The search for the temperature field in a two-dimensional problem is common in building physics and heat exchange in general. Both numerical and analytical methods can be used to obtain a solution [1,2]. Thermal and moisture diffusion can also be traced by a marker medium present in the specimen [3]. Two methods were dealt with, the first of which was used to obtain the solution in the steady state and the other in the transient. In a steady state a Method of Initial Functions, the basics of which were given by [4,5] were adopted. The approach used in MIF allowed to derive the form of harmonic polynomials, which form the basis of the solutions in this paper. These polynomials are four times infinity, which is the unique value of this article. An important value of this article is the use of these polynomials to determine the temperature in a rectangular area. In the transient state, the integral heat balance method was used. Three sub-areas were distinguished in the heat transport process and the process of transient heat flow was described.

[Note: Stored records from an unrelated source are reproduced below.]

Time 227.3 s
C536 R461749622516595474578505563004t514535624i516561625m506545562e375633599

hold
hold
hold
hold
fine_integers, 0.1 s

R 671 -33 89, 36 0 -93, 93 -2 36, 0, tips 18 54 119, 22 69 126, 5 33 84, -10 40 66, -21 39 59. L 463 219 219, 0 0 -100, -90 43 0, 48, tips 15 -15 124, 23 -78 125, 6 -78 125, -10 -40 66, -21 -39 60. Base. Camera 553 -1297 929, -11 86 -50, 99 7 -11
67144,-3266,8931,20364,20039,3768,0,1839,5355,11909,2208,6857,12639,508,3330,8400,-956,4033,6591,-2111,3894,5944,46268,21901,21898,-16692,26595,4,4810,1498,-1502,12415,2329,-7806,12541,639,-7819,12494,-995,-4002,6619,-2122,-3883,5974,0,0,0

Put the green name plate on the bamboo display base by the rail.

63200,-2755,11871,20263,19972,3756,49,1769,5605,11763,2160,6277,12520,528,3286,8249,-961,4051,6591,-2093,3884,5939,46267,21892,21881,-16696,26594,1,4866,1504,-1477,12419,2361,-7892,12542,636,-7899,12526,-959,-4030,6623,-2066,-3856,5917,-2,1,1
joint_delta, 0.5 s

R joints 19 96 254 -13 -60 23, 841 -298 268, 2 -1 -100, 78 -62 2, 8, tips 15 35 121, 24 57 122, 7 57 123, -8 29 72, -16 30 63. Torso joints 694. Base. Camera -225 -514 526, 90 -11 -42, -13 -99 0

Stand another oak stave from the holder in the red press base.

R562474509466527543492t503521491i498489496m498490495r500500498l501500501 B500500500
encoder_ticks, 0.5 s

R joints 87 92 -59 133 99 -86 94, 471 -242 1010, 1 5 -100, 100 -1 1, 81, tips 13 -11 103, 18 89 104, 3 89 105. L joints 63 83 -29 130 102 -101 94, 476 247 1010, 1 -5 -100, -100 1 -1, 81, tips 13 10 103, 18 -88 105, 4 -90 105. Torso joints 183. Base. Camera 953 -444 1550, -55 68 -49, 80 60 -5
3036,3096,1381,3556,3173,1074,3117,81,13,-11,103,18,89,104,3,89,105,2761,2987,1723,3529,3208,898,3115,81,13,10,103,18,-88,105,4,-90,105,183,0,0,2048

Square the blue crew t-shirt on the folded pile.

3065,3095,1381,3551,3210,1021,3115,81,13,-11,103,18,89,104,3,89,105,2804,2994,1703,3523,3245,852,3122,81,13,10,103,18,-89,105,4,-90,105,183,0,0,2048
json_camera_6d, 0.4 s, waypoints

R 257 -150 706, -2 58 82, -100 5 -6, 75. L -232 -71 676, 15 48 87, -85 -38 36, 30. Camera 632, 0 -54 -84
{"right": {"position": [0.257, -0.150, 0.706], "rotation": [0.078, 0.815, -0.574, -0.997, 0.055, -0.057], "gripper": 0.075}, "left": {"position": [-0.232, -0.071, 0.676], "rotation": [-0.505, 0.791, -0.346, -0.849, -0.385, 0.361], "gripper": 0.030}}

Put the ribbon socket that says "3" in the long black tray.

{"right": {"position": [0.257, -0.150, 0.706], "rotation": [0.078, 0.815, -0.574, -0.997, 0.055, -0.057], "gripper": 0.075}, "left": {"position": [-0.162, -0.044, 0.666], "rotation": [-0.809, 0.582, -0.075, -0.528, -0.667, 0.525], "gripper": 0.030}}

Originally MIF was used for analysis of the loads of a flat elastic medium [6]. Since then it was used for solving concrete beams, plates and composite materials problems [7,8]. A solution in the form of a power series with coefficients depending on x was assumed. Then these coefficients were found by solving the differential equation. Harmonic polynomials were obtained that satisfy the Laplace equation in the area. The coefficients of the linear combination of these functions were determined by approximating the boundary conditions. The values of the approximation function for the edge of the considered area are here initial functions. As a result, polynomial forms of the considered temperature function were obtained.

The task of analyzing temperature states in rectangular areas form the basis of building physics. They are related to the building envelope, external partitions and ceilings. In building design, these tasks are calculated using standard procedures. This is a special topic in the field of building energy demand regarding external partitions. Procedures used in this topic contain simplifications causing these analyses to be subject to significant errors. The main simplification is the replacement of dynamic processes with steady ones. In fact, in building components, depending on the variability of boundary conditions, static and dynamic states alternate [9,10,11]. There is a problem of improving the methods of analyzing heat transfer processes through the building envelope. Solutions to this problem appear in the existing task classes. Task classes can be distinguished by their formulation in the physics of construction.

I.

Because of the boundary conditions:

First, second and third conditions. Fourth type.

II.

Due to cyclical boundary conditions [12]:

Temperature, solar radiation

III.

Due to the number and order of layers of materials in the partition [13,14,15]:

Single-material, multi-layer.

IV.

Due to the type of impulse:

Dirac delta, step Heaviside function.

Each of these classes has rich literature, and it is presented in separate building physics textbooks. In this article, we will deal with the formulation under boundary conditions of the first type, two static and dynamic states occurring between these two states. The original elements of the article are the distribution in a steady state of the temperature into four states due to symmetry with respect to the variables x, y and the application of the condition from integration of the Poisson equation in the scope of the duration of the dynamic process.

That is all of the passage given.